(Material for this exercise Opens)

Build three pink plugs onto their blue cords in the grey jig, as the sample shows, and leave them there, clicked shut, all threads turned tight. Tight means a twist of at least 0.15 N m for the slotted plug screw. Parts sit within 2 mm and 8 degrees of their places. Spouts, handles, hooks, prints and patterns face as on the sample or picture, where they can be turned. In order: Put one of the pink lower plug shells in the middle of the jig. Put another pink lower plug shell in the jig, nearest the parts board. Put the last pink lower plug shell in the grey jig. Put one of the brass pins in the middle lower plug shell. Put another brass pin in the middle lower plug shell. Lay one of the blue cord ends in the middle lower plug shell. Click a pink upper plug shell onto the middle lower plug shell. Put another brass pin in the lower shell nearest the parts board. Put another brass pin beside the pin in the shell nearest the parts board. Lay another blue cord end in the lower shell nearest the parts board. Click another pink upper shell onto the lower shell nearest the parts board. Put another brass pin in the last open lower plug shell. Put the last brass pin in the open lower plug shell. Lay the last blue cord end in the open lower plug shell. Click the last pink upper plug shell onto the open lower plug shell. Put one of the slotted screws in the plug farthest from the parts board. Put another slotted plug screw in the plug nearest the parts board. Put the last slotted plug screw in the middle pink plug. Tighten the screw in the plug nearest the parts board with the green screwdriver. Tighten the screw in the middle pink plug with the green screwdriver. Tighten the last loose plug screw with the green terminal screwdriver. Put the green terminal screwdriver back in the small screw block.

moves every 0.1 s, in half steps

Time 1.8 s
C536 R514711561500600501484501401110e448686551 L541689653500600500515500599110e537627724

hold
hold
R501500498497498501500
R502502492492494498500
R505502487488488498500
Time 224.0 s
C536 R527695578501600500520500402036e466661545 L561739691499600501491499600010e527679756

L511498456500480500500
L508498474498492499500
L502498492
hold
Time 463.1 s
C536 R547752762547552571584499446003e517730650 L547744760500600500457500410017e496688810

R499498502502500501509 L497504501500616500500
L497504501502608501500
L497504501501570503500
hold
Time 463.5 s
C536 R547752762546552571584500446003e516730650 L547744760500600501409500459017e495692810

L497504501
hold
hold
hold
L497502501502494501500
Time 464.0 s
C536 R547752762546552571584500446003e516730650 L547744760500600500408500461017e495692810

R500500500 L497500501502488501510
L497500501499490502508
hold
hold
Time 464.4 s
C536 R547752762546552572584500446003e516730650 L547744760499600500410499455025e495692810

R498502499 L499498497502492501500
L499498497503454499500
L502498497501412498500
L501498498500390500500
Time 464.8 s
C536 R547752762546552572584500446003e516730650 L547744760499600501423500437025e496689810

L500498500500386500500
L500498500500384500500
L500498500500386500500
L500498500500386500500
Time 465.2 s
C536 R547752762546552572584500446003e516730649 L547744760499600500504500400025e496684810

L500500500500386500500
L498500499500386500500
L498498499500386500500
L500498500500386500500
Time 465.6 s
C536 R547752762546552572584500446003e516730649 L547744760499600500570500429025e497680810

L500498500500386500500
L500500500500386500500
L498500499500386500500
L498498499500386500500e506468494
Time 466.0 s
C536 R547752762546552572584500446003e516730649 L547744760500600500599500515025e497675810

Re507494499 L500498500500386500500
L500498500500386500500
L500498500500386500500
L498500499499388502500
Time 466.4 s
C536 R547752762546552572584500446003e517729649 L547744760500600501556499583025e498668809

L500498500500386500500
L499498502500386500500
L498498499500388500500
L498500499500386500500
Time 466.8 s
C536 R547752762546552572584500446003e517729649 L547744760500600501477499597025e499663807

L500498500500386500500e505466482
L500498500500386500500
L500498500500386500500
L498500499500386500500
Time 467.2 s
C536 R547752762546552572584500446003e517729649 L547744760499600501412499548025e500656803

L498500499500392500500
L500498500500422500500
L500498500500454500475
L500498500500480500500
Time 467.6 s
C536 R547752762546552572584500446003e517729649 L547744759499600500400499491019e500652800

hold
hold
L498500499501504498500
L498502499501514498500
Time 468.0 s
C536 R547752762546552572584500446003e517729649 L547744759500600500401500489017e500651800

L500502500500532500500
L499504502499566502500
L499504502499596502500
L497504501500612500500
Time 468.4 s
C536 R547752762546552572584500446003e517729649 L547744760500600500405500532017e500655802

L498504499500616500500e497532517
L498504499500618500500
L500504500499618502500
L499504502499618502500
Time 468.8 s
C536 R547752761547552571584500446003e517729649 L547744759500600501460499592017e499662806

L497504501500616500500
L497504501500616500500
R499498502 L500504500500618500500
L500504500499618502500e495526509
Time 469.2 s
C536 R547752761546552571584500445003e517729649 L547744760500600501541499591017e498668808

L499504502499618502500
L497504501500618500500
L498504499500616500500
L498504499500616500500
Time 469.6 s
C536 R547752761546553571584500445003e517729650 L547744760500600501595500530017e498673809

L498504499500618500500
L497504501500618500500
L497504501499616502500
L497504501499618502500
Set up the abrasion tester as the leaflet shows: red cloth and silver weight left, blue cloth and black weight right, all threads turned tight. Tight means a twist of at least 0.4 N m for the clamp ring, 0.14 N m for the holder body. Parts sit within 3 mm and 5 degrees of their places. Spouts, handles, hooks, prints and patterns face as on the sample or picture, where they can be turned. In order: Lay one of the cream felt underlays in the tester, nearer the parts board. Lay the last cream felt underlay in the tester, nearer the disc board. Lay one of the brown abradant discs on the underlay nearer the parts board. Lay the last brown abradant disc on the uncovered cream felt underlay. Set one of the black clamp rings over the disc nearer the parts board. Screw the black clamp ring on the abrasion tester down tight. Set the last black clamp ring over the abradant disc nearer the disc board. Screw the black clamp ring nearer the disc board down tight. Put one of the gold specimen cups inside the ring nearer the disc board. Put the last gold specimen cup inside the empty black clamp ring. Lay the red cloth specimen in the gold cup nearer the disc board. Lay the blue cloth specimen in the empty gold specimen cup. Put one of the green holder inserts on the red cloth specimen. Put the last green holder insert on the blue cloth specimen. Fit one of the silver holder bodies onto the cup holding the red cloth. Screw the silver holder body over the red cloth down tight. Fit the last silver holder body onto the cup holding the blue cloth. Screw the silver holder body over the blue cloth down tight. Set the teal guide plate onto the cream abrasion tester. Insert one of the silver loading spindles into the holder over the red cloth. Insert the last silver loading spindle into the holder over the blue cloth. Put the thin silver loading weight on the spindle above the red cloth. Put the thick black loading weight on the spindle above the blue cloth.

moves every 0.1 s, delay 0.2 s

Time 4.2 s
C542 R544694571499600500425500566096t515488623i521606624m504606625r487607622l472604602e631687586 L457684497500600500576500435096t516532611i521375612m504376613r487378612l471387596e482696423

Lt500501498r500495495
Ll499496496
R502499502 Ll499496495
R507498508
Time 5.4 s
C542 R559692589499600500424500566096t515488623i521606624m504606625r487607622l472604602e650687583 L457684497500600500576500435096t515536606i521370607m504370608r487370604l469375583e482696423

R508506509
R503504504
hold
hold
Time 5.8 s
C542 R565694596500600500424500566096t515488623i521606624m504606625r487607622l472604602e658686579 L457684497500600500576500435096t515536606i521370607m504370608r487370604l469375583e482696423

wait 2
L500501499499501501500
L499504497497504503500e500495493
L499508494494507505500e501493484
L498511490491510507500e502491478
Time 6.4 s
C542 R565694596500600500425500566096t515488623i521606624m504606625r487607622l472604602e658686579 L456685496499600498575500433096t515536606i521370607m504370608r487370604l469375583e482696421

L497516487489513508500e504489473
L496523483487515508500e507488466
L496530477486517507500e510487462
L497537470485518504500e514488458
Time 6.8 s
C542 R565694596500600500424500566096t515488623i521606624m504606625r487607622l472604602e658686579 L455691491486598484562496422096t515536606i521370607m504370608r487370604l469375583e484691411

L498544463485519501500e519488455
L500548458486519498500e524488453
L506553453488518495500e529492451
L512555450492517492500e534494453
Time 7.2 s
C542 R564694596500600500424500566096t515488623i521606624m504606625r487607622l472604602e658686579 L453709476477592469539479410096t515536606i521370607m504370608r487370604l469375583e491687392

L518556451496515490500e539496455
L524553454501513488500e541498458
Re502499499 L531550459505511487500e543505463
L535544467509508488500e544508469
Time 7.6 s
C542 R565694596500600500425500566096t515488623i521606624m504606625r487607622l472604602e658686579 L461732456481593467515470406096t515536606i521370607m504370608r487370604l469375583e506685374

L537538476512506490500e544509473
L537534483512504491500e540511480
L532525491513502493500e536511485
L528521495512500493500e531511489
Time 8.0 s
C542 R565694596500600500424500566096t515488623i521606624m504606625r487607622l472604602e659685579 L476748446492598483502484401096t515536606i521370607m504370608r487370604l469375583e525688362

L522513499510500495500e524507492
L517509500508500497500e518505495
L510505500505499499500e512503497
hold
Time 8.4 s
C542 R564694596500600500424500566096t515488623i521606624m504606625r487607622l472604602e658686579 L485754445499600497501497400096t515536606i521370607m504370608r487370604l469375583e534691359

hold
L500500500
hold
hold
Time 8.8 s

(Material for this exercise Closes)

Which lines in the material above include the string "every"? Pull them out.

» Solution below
moves every 0.1 s, in half steps
moves every 0.1 s, delay 0.2 s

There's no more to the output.